棫朴道场多年未开,这一打开便是血溅刑场的镇邪伏魔良象。按常理来说,本该顺着瑞气千条,天有吉兆,可郑国境内连续十日都是烈日暴晒,在秋初的雨季,却如酷暑般干旱燥热,颇有古时后羿射日时十个太阳在天上折磨人间的景象。

郑国居民虽然不晓得棫朴道场到底斩杀了什么大妖,但他们对那一根被吊在棫朴门口的断臂又是畏惧又是欣喜——从断肢上结实的肌肉与剔透的白骨上看,那必然来自于一位强悍的邪祟。

令人瞠目结舌的是,那截臂膀没少受风吹日晒,却一点都没有腐烂的迹象,一直都崭新如初,像是刚从人身上砍下来那样,冒着热腾腾的血气。民间便有了恫吓不听话的孩童的睡前小故事:不乖乖吃饭、不好好写作业、不按时睡觉的小孩会被可怕的手臂妖怪抓走,然后无休无止地打他们的屁股。

黎白对外宣称身体抱恙,需要静养,直接用火漆封了大门。

长津独自一人负剑南下,前往郑楚交界处巡狩。

也是自那日后,长津再也没有见过司寅。

惟有道场中央褐色的血渍与那截断臂印证了刑场里到底发生了什么。

往日里,长津都靠自身的灵力来取暖纳凉,一身薄薄的狩服就能过四季,其他地方也是能节俭就绝不多花一分钱。
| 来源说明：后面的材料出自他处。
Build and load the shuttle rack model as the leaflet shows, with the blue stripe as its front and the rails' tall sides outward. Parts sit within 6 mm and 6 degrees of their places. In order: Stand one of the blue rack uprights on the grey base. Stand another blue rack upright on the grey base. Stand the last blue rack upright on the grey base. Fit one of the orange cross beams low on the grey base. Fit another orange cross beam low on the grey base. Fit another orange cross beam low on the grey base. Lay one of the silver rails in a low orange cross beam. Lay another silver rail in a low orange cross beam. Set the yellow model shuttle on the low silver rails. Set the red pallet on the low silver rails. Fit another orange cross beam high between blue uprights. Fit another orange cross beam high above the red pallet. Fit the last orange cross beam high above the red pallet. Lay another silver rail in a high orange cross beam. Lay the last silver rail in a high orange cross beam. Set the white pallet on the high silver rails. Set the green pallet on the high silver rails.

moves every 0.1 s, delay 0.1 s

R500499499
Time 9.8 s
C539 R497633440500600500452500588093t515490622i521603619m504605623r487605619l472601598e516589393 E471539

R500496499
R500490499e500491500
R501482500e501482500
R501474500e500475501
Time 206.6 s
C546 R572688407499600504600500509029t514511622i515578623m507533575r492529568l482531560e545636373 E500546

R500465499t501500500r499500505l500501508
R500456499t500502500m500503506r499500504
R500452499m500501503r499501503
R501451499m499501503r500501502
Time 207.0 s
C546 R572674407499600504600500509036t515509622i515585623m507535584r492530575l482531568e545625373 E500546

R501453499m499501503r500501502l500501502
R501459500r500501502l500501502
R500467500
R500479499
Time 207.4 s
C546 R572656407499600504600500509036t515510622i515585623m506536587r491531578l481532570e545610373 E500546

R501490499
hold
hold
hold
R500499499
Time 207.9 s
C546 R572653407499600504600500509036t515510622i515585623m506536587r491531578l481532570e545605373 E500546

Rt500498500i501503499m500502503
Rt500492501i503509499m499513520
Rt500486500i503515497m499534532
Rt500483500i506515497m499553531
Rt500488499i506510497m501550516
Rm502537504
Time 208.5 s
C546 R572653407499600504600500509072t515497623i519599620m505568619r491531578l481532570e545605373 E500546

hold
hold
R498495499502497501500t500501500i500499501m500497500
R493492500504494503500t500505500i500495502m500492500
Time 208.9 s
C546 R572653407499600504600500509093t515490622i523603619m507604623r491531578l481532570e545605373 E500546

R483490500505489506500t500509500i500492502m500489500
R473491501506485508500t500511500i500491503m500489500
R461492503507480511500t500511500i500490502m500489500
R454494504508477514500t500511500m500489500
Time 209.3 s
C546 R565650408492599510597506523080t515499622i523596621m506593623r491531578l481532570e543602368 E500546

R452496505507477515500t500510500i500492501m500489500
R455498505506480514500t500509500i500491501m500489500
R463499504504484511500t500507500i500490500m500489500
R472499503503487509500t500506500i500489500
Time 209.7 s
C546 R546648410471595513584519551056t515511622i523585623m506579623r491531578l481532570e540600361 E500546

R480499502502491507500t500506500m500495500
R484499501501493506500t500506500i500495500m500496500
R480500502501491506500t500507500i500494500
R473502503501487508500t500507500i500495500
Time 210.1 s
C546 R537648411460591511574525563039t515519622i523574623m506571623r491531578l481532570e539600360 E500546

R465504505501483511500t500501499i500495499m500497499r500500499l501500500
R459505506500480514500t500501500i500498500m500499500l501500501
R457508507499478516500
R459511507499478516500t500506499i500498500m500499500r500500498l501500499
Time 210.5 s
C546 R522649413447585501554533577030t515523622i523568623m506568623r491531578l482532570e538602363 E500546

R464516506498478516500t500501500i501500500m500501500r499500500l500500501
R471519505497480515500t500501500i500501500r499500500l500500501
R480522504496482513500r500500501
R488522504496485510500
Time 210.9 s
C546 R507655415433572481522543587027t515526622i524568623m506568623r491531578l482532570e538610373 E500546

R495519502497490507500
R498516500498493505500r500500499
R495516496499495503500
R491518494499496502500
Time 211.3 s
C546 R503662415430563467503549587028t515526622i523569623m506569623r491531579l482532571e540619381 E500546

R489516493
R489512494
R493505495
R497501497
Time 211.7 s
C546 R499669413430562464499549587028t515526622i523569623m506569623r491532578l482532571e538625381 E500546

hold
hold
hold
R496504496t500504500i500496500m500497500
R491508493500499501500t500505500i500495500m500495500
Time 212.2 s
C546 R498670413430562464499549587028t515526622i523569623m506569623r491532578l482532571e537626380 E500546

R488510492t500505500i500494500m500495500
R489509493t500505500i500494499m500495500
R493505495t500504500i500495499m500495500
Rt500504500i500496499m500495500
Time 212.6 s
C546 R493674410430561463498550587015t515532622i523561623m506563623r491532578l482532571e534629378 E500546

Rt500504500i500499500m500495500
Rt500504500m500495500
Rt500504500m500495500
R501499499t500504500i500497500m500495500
过惯了戒奢宁俭的日子的他,如今的卧室里被人搬上了一鼎鎏金炉子,里面炭火虚虚地烧着,配有干枯的香草与兰草调成熏香,缓解了火焰的燥气。

他抬头望着干木四交的屋顶,边角各垂着碗口大的皎白珍珠,在夜里还会泛着温柔的莹光。楹间由奢华的列线流苏金绞丝条装点,柱中用鎏金咬钩衔着松明灯。

这样繁复豪华的房间像极了藏娇用的金屋,不禁让他心生烦躁与无奈。

我到底是来巡狩的,还是来舒舒服服吃喝玩乐的?!

他懊恼地站起身,将柔软馨香的被子扔在塌上,一把拎起自己的狩妖剑就往门外走去。

“哎哟!”

刚一推开门,他就险些撞到了手上端着滋补粥品与五碟小菜的侍女。

好在那侍女身手灵敏,一个急侧身,这才免于责罚。

长津抱有歉意地看着她,说道:“对不起,我现在要出去了。如果姨母有事来找我,请你对她解释一下。”

侍女边摇头边说:“公子,您还没吃早饭。”

长津微笑着说道:“谢谢你的好意。我因为修行所限,不可食人间粮谷。如果你还饿着肚子,可以帮我把这些东西吃掉。”

侍女还准备说些什么,长津就从她身侧与门框巴掌大的间隙蹭了过去。她急忙喊了一声“公子”,却只能目送少年身轻如燕地疾走在碎石路上,一眨眼就没了人影。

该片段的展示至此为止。